= Ziri ibn Manad =

Founder of the Zirid dynasty (died 971)

Ziri ibn Manad or Ziri son of Mennad (died in 971) was the founder of the Zirid dynasty in the Maghreb.

Ziri ibn Mennad was a chief of the Takalata branch of the Sanhajah confederation, to which the Kutama Berbers belonged, located in the present-day Algeria. As an ally of the Fatimids, he assisted in the defeat of the rebellion of Abu Yazid (943–947) by Caliph al-Mansur bi-Nasr Allah, and was rewarded with the governorship of the western provinces, an area that roughly corresponds with modern Algeria north of the Sahara.

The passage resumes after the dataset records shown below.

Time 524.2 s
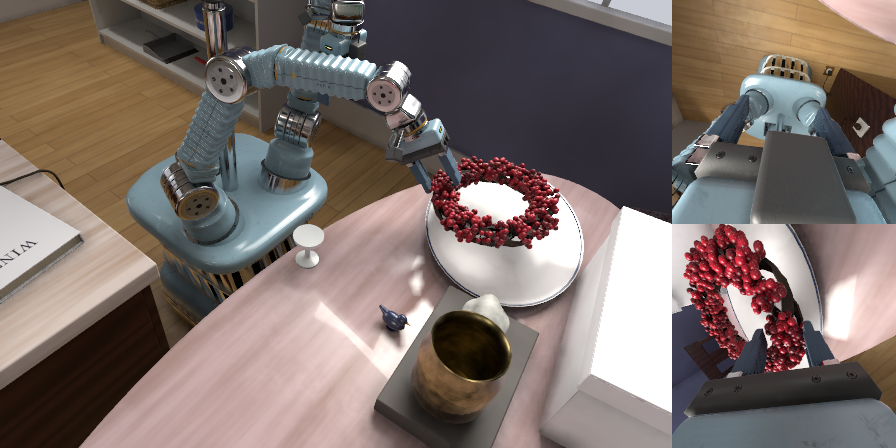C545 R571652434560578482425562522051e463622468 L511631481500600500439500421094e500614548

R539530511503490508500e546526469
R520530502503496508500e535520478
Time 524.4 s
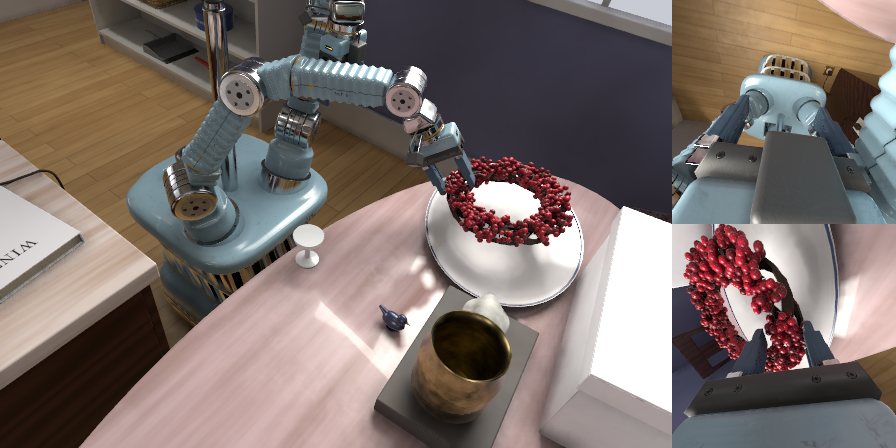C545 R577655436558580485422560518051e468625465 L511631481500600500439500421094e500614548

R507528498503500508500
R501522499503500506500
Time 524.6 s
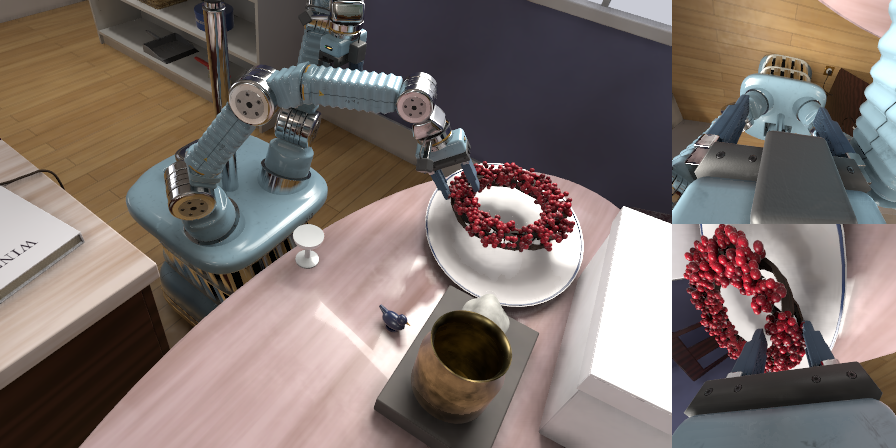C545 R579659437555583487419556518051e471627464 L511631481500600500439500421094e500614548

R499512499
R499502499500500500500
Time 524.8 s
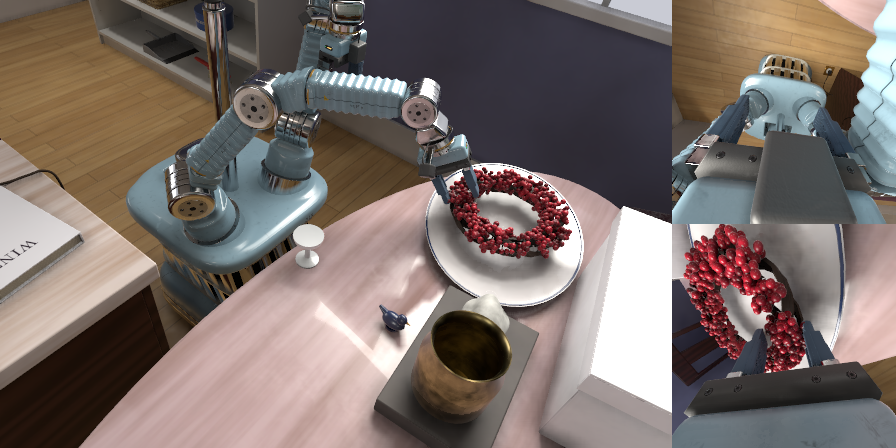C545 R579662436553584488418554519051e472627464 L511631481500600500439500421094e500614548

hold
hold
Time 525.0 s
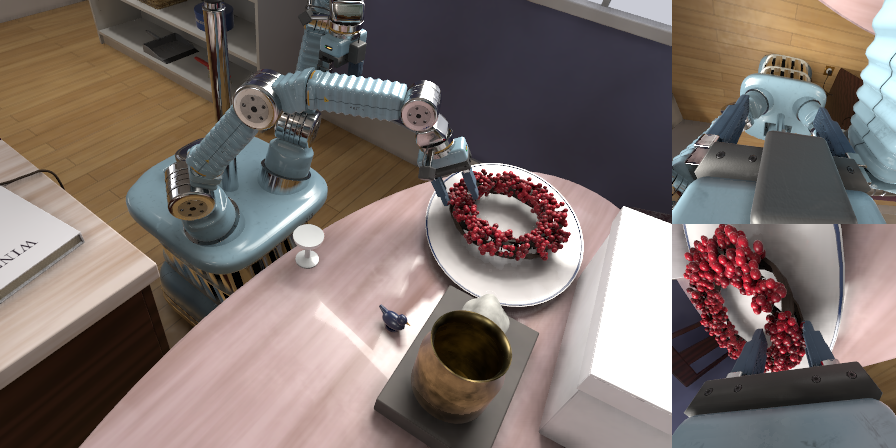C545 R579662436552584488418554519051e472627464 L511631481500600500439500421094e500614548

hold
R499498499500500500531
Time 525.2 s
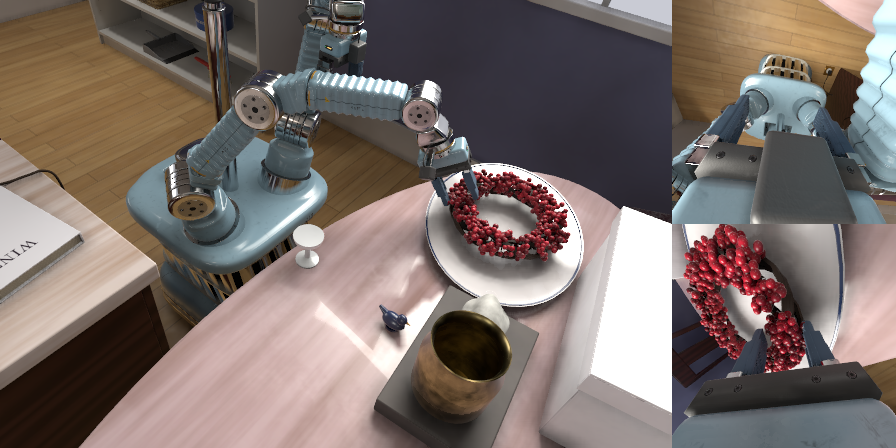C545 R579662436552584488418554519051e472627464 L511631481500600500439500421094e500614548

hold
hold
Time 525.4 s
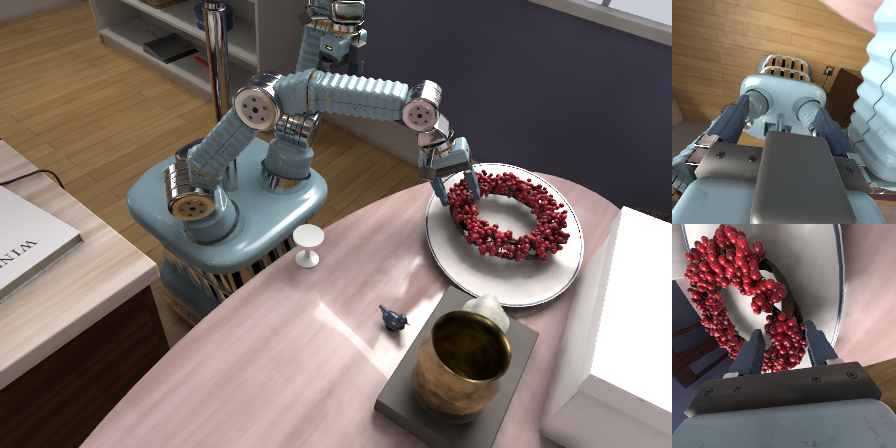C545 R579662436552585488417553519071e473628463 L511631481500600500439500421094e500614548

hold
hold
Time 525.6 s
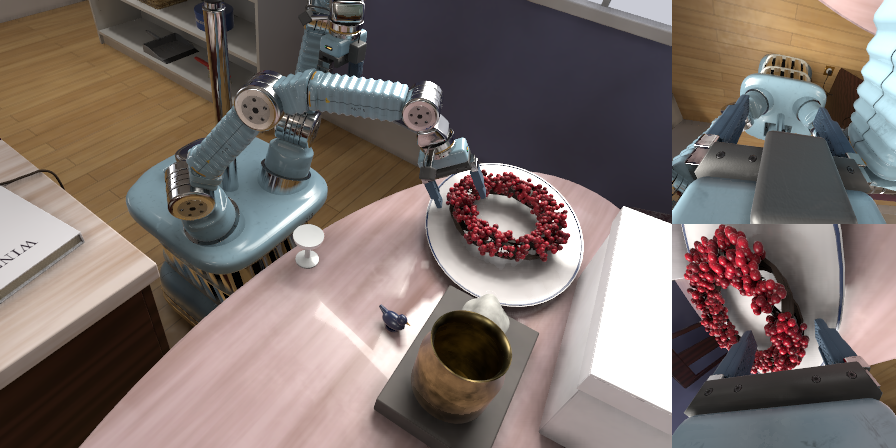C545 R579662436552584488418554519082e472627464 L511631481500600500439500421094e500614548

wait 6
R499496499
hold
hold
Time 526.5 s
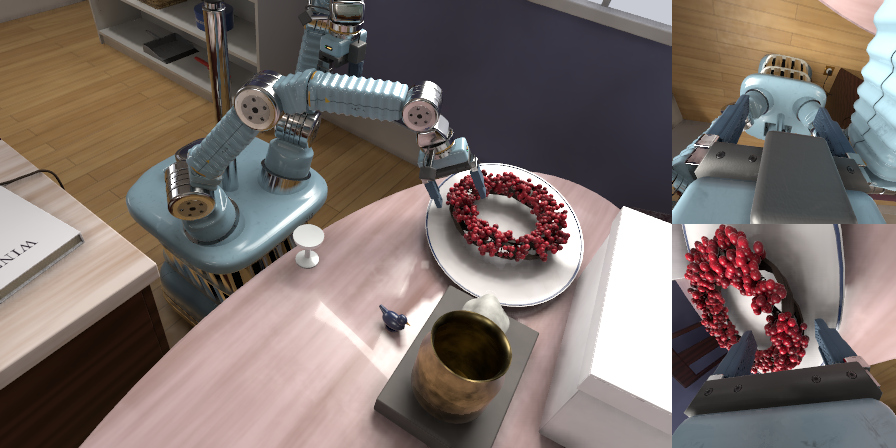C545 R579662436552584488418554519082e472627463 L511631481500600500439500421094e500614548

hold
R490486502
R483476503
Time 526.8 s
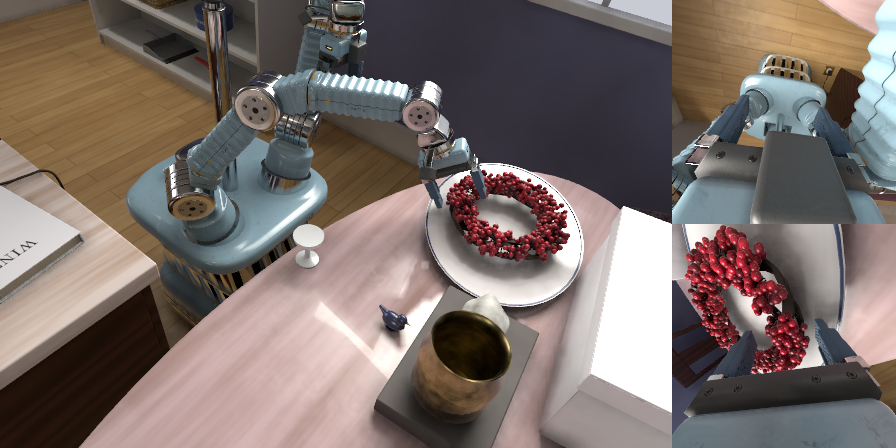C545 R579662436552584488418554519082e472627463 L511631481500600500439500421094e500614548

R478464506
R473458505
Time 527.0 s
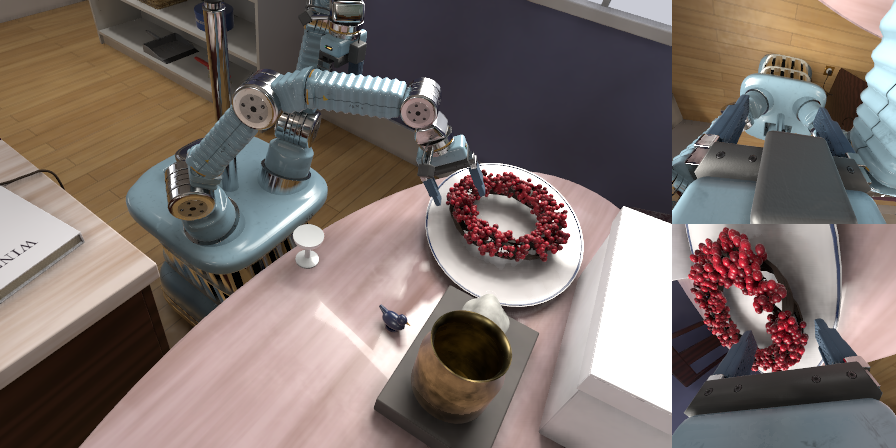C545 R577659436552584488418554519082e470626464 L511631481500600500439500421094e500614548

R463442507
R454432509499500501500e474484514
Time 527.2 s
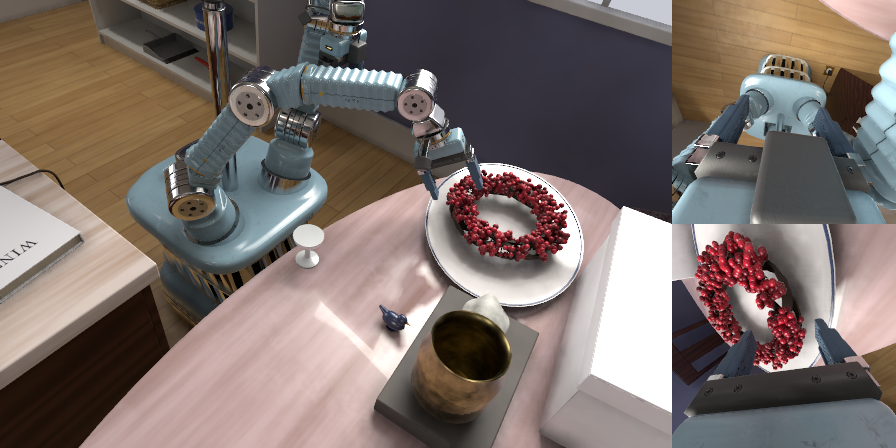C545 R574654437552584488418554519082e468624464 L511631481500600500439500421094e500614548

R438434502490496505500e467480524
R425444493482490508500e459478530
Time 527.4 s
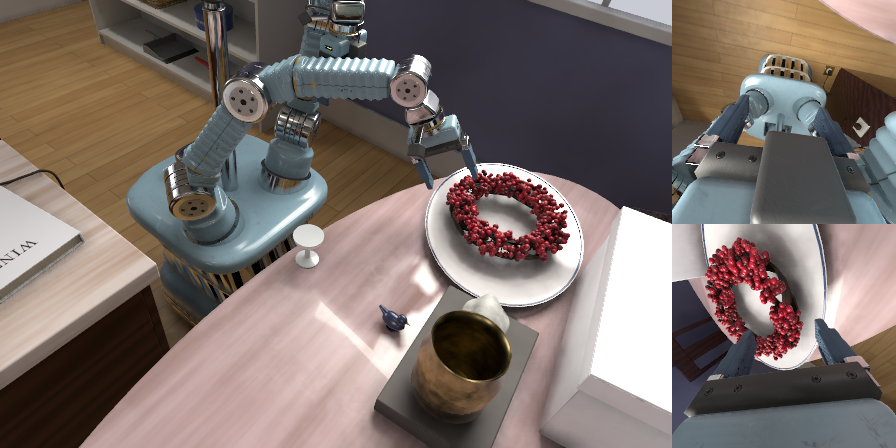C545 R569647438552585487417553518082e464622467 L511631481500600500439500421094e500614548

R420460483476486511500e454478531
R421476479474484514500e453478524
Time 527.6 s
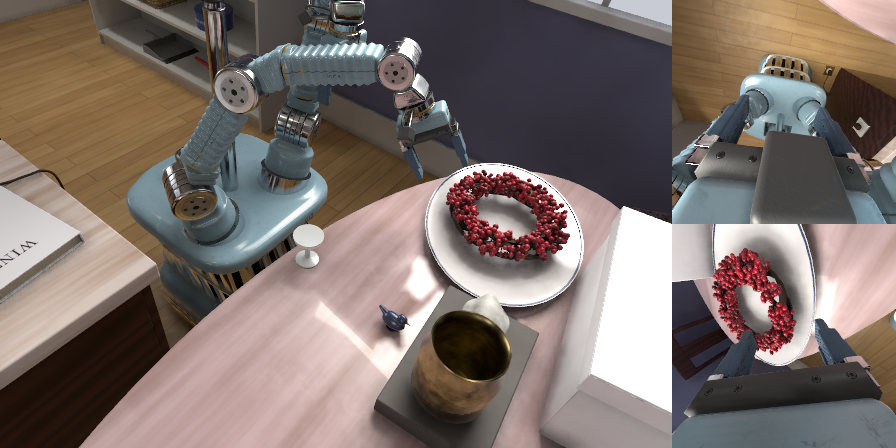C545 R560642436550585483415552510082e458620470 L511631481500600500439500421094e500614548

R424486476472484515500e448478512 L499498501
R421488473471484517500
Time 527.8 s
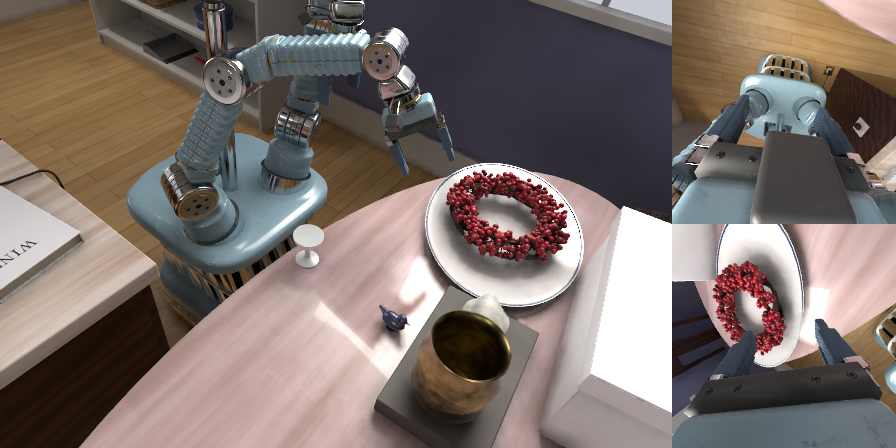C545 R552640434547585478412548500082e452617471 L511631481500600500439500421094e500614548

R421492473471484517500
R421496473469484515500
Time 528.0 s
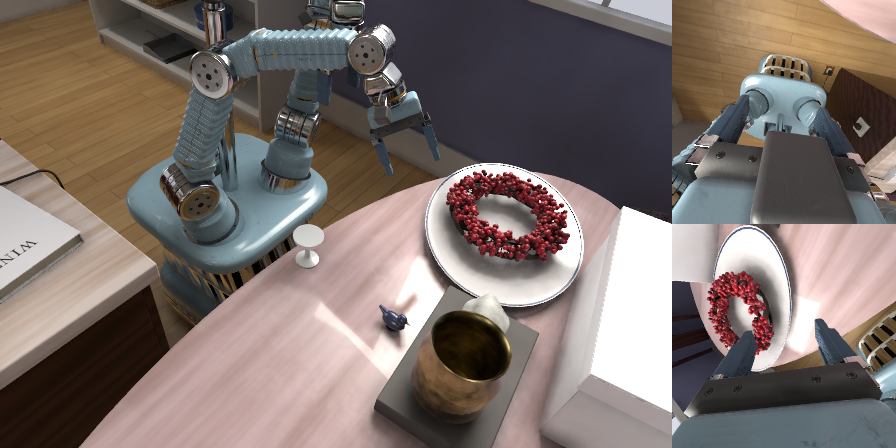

Ziri had the residence of Achir built south of the future site of Algiers in 935. He summoned masons and joiners from M'sila and Tubna to build the fortress, which, once finished, was filled with scholars, merchants and lawyers. He minted money and began to pay his troops in cash. His son Buluggin ibn Ziri founded the cities of Algiers, Miliana and Médéa (Lamdiya), and rebuilt the settlements destroyed in the revolt.

In 959 Ziri successfully conquered Fez (in present-day Morocco). On his return home he paraded the amir of Fez as well as the “Caliph” Ibn Wasul of Sijilmasa in cages in a very humiliating manner.

Ziri ibn Manad was killed in battle against the lord of M'sila (Ja'far Ibn 'Ali al-andalusi al-Maghrawi) in June-July 971. He was succeeded as governor by his son Buluggin ibn Ziri, who in 972 became Viceroy of Ifriqiya (972–984) when the Fatimids transferred their court to Egypt.